First, in the case of some currencies there is the problem that the keepers of the software project and “miners”—people who run big computer systems to facilitate crypto transactions—aren’t always aligned in what they want. Second, unlike normal open source projects, they can’t simply disagree about a course of action and go their separate directions in development. There is the core asset—the value of the underlying currency—which everyone has a shared interest in protecting.

As with any new form of organization, there is still a lot of pathfinding on how to actually operate, settle debates and evolve successfully. For instance, there is a very interesting debate raging right now in the Bitcoin community on how to evolve the platform. Various groups are threatening each other with drastic action.  

That said, it does seem like communities are learning how to interact and evolve, and demonstrating durability. One example is the successful fork of Ethereum, which produced Ethereum and Ethereum Classic as two separate coins and ecosystems. After a lot of tense fighting, a community successfully split and each side has gone a separate way.  

Because these blockchain-based organizations are a new breed of organization, the fact that successful splits have happened creates more trust in the platform. Still, there is much more to learn and resolve.

The Blockchain Network + Wealth Effect

The last several months may have seen some of the fastest wealth creation at any meaningful scale ever witnessed around the blockchain community. This is especially poignant in that—unlike private market investing—the opportunity has been open to almost anyone, and the returns can be converted to dollars.

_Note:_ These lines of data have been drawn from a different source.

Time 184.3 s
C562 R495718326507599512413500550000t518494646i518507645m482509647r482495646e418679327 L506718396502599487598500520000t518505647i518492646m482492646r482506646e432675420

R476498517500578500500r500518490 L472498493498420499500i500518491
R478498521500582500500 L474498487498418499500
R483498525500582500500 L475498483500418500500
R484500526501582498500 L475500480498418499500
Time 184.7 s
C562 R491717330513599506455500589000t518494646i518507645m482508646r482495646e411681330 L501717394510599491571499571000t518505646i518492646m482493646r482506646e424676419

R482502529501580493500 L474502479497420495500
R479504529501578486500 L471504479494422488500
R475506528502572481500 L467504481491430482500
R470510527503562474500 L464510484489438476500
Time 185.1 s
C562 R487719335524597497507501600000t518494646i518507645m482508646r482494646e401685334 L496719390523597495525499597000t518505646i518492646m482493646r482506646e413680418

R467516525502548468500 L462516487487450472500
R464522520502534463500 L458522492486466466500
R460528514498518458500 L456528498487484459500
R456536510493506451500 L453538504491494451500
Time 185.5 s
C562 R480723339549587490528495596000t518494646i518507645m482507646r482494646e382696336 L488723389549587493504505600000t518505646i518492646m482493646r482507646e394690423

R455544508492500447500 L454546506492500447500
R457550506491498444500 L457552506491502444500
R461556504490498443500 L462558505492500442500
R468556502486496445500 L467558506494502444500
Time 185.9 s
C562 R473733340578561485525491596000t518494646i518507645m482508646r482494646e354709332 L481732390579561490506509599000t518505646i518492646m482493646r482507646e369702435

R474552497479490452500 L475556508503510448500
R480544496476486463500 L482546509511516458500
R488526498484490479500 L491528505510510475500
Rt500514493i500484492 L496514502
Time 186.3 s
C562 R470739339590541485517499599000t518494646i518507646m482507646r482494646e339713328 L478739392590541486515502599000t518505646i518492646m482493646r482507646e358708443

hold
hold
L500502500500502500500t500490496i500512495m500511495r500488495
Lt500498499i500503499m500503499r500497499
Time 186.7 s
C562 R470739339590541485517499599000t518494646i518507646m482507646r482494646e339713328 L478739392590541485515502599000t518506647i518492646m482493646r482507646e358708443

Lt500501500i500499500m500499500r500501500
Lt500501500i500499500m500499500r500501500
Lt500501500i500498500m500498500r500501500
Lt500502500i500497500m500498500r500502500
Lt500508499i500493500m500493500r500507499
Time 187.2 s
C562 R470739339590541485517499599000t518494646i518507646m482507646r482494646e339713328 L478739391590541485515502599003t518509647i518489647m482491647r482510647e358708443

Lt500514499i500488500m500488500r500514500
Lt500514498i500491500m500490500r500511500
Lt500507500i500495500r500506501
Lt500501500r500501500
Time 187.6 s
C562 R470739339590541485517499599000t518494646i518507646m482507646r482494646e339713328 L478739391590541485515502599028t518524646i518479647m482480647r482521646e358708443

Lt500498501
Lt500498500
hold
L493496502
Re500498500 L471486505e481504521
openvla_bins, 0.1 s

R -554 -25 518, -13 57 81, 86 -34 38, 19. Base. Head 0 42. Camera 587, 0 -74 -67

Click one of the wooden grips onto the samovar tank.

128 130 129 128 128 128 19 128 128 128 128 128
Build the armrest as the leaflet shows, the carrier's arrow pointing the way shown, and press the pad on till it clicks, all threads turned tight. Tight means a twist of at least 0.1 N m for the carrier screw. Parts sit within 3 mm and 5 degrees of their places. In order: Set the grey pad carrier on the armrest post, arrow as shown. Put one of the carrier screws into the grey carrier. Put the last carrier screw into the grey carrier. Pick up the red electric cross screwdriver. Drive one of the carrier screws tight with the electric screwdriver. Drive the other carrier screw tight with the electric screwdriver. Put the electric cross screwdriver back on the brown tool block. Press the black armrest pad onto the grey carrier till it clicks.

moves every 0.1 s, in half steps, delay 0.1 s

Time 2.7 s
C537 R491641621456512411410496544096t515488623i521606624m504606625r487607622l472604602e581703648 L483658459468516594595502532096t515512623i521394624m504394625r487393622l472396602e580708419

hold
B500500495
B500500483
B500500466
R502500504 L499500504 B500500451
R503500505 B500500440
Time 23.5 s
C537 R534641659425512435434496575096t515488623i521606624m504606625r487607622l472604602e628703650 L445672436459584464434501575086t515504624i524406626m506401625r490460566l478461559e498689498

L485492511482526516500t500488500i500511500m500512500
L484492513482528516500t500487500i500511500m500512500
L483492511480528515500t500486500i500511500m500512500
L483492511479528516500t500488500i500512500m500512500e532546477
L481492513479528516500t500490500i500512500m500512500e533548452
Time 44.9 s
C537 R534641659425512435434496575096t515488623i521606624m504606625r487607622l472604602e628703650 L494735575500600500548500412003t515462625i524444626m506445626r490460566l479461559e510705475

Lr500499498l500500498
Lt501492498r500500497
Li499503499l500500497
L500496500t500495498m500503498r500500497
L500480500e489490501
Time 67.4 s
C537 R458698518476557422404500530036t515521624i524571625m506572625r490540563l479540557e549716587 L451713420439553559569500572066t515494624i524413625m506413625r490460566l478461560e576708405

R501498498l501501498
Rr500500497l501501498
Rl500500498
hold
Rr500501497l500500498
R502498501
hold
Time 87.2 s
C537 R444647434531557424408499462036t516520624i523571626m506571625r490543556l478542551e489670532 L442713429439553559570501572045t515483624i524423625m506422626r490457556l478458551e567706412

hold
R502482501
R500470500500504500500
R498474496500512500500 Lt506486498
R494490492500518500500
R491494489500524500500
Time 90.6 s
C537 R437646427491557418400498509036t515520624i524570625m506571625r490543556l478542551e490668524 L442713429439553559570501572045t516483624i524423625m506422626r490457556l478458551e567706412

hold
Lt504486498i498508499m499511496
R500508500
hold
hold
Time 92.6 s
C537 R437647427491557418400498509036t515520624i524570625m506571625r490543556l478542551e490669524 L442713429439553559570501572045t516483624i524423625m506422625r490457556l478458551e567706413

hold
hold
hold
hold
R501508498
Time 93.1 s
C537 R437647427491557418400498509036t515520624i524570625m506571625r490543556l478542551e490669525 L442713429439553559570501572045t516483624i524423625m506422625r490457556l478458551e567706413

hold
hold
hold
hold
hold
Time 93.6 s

If this were just some casino game, it would be easily lost to a footnote in history. But the blockchains whose token values are exploding are fundamentally networks, and that makes all the difference.

To the extent that blockchains, like predecessor networks, are valuable in relation to their scale, these moments of wealth creation attract more participants, which creates more liquidity and value. Growth begets more growth—not just for messenger apps, but also for more sophisticated forms of human exchange.  

Setting aside network math, the wealth effect of appreciating tokens has a meaningful impact all on its own. I have noted this in myself and several friends who have been investing in and around the ecosystem. The people building and investing in the infrastructure around these projects are far more willing to invest more, thanks to gains in value. A lot of people now have the economic staying power and incentive to continue to help open up the ecosystem for the long term.  

The 2017 Story

We are in a period of clear exuberance about blockchains. It is extremely likely that there will be another major correction at some point, not unlike the correction after the 2013 end-of-year runup—at least in some tokens and platforms.

There is also real infrastructure to be built—binding the crypto world to real-world assets, resolving regulatory questions, and learning as groups how to collaborate and healthily disagree in hyperdemocratic (or not) blockchain organizations. This is all in addition to the growth necessary for wide acceptance of tokens as a medium of exchange, and broad acknowledgement of value in the case of things like Bitcoin.  

All that said, when you step back, it is hard to not acknowledge major steps forward in blockchains moving from being a fascinating idea to a very real and powerful platform on which great things are being built.

Platforms that are built ahead of a clear primary use case usually fail to gain adoption, but it may be that we are witnessing a critical exception.

Sam has active investments in bitcoin, ethereum, ripple, several other crypto-currencies and several enabling technologies.